UAWs tend to follow a mindset that involves “spending tomorrow’s cash today.” This habit leads to debt and thus an absence of net worth. PAWs, in contrast, believe in saving cash for tomorrow. UAWs tend to put off investing until they reach some randomly selected income level, but when they reach that point, the investments do not actually take place. They often fail to invest when they had promised themselves they would because by the time their income increases, so does their desire to keep up with the lifestyles of their neighbors and relatives. In addition, there is a desire among UAWs who were raised in a low income family to show that they are better off than their parents, which often involves a bigger house, a fancier car, and other luxuries. UAWs view money as an “easily renewable resource” and they become consumers rather than investors.

Also considered by the authors are the car buying habits of the two groups. UAWs tend to drive a current model car that is purchased new and which is frequently bought on credit. PAWs do not generally buy new cars and do not tend to own luxury or foreign models. The status attached to owning a luxury vehicle costs UAWs thousands of extra dollars. Career choices and education level are other factors that the authors consider. While they recognize that UAWs exist in all fields and educational backgrounds, there are professions that have high concentrations of UAWs. These include lawyers, doctors, and dentists, where members of the profession are twice as likely to be UAWs than PAWs. Two main reasons are cited for this. First, because of the advanced degrees required in these fields, they start accumulating wealth at a later stage. The second factor is the lifestyle that society expects for such professionals and which they feel obligated to maintain.
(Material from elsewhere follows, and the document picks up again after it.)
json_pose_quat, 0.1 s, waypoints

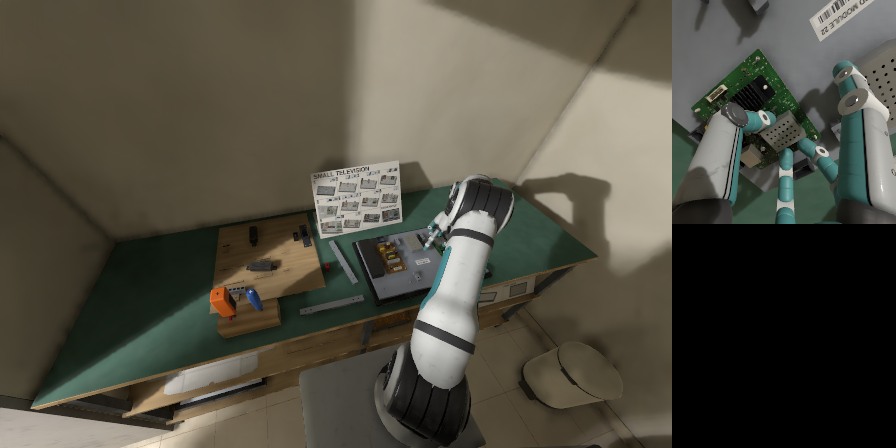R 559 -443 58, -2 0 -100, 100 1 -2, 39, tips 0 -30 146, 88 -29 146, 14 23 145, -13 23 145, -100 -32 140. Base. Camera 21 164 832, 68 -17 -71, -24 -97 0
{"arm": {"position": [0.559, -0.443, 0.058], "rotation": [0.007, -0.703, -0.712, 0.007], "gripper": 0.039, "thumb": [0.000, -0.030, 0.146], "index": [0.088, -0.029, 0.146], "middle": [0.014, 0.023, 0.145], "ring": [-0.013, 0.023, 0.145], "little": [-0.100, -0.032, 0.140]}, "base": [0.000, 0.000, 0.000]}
There is an indirect correlation between the income one earns and the net wealth that an individual accumulates. Professionals like doctors have high income levels and it is likely that they will have a somewhat low net worth. Low income earners are more likely to accumulate more in relation to their income. Income, according to the authors, is not a good indication of financial well-being. Wealth, though, is a good indicator of the financial independence of individuals. The difficulty is that society has myriad ways to consume income, but not nearly as many ways to save income. This makes it much easier for people to spend than to save.